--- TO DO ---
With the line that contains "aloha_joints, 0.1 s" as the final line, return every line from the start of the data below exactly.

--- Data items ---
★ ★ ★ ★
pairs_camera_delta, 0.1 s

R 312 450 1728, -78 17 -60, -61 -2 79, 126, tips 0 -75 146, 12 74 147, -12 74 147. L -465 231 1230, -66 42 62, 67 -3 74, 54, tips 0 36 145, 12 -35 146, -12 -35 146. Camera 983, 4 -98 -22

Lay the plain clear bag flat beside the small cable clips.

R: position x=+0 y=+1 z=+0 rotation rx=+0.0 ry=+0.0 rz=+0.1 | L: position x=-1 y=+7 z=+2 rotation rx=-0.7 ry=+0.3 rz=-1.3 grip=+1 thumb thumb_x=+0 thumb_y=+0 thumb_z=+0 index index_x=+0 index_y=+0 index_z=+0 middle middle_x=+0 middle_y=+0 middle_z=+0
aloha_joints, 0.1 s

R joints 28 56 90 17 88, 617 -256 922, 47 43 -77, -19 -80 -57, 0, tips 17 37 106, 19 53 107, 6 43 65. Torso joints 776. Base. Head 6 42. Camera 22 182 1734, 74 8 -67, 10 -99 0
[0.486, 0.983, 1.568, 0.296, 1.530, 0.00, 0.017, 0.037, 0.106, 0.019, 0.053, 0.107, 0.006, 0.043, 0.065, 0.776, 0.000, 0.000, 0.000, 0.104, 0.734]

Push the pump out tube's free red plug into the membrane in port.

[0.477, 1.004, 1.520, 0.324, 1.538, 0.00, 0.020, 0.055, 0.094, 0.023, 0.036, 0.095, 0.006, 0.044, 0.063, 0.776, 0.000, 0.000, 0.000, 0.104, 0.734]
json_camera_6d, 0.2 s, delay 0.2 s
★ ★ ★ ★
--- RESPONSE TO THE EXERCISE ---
pairs_camera_delta, 0.1 s

R 312 450 1728, -78 17 -60, -61 -2 79, 126, tips 0 -75 146, 12 74 147, -12 74 147. L -465 231 1230, -66 42 62, 67 -3 74, 54, tips 0 36 145, 12 -35 146, -12 -35 146. Camera 983, 4 -98 -22

Lay the plain clear bag flat beside the small cable clips.

R: position x=+0 y=+1 z=+0 rotation rx=+0.0 ry=+0.0 rz=+0.1 | L: position x=-1 y=+7 z=+2 rotation rx=-0.7 ry=+0.3 rz=-1.3 grip=+1 thumb thumb_x=+0 thumb_y=+0 thumb_z=+0 index index_x=+0 index_y=+0 index_z=+0 middle middle_x=+0 middle_y=+0 middle_z=+0
aloha_joints, 0.1 s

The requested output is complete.